接下来, 我们就按照上面的模块划分, 介绍一下 FasterRCNN 的具体实现(源码地址: https://github.com/jwyang/faster-rcnn.pytorch).

RPN

RPN 网络是在 FasterRCNN 中提出来的, 也算是 FasterRCNN 的核心所在.

rpn.py 文件:

该文件定义了 RPN 的网络结构.
由于 FasterRCNN 模型的突出贡献在于提出了 RPN 网络, 并且要实现 FasterRCNN 模型, 首先就需要实现 RPN 网络结构, 因此, 我们先来看一下如何利用 PyTorch 实现 RPN 的网络结构.

init 函数

# ./lib/model/rpn/rpn.py
class _RPN(nn.Module):
    def __init__(self, din): # 代表输入的特征图谱的深度, 如 512
        super(_RPN, self).__init__()

        self.din = din
        # from model.utils.config import cfg
        self.anchor_scales = cfg.ANCHOR_SCALES
        self.anchor_ratios = cfg.ANCHOR_RATIOS
        self.feat_stride = cfg.FEAT_STRIDE[0] # 图片转化成特征图谱后缩小的尺寸倍数

        # 定义 RPN 网络的卷积层
        self.RPN_Conv = nn.Conv2d(self.din, 512, 3, 1, 1, bias=True) # kernel size为3, stride 和 padding 为1, 所以输出图谱的尺寸不变.

        # 定义前景和后景的分类层
        self.nc_score_out = len(self.anchor_scales) * len(self.anchor_ratios) * 2 # 输出深度为 2(前/后景) * 9 (9个anchors)
        self.RPN_cls_score = nn.Conv2d(512, self.nc_score_out, 1, 1, 0) # 输出尺寸不变, 深度变为 2*9. 对应9个anchor box的前后景概率.

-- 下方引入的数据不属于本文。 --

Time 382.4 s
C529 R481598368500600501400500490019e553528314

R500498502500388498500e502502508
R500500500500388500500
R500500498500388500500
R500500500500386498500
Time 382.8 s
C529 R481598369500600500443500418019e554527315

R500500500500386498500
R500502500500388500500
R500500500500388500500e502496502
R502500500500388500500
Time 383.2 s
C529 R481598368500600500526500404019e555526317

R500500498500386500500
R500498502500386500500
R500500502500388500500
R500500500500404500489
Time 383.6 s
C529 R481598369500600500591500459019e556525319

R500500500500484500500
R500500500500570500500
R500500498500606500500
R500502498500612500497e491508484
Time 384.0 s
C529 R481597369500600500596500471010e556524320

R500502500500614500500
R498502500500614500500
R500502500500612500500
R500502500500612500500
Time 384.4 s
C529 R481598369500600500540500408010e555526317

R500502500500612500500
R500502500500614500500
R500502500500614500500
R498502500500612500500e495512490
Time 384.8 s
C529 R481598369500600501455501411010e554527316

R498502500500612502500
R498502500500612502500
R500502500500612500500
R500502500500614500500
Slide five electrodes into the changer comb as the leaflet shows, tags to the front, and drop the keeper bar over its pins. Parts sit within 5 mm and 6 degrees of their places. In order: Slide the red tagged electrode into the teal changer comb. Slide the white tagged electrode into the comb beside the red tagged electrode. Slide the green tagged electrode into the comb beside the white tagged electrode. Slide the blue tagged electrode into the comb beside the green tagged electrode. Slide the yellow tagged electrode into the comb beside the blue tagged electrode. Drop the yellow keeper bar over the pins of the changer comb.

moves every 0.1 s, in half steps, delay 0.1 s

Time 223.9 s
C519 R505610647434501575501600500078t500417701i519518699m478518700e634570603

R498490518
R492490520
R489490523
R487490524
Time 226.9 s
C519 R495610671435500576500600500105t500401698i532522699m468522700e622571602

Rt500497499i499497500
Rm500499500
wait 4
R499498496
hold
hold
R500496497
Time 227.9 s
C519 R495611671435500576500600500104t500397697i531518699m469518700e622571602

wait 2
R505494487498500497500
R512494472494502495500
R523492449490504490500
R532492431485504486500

        # 定义anchor box的坐标偏移量预测层
        self.nc_bbox_out = len(self.anchor_scales) * len(self.anchor_ratios) * 4  # 输出的深度(channels), 对应 9 个anchor boxes 的 4 个坐标
        self.RPN_bbox_pred = nn.Con2d(512, self.nc_bbox_out, 1, 1, 0)

        # 定义 proposal 层, from .proposal_layer import _ProposalLayer
        self.RPN_proposal = _ProposalLayer(self.feat_stride, self.anchor_scales, self.anchor_ratios)

        # 定义 anchor 匹配层(将anchor于gt匹配), from .anchor_target_layer import _AnchorTargetLayer
        self.RPN_anchor_target = _AnchorTargetLayer(self.feat_stride, self.anchor_scales, self.anchor_ratios)

        self.rpn_loss_cls = 0
        self.rpn_loss_box = 0

在 RPN 网络类的初始化函数中, 可以看出, 除了定义预测预测分类和box坐标的两个卷积层外, 最关键的两行代码分别来自于 _ProposalLayer 和 _AnchorTargetLayer 这两个类, 前者定义在proposal_layer.py文件中, 后者定义在anchor_target_layer.py文件中. 因此, 在继续分析 RPN 网络的其他函数之前, 我建议你先看看这两个类的内部实现(点击名字直接跳转).

reshape 函数

将指定 tensor 的维度改变.

# ./lib/model/rpn/rpn.py
@staticmethod
def reshape(x, d):
    input_shape = x.size()
    x = x.view(
        input_shape[0], # batch 不变
        int(d),
        int(float(input_shape[1]*input_shape[2]) / float(d)),
        input_shape[3]  # ?
    )
    return x

forward 函数

# ./lib/model/rpn/rpn.py
def foward(self, base_feat, im_info, gt_boxes, num_boxes):
    batch_size = base_feat.size(0)

    # 首先得到经过RPN网络第一层卷积的特征图谱
    rpn_conv1 = F.relu(self.RPN_Conv(base_feat), inplace = True)
    # 获得rpn分类score, 1×1的卷积网络
    rpn_cls_score = self.RPN_cls_score(rpn_conv1)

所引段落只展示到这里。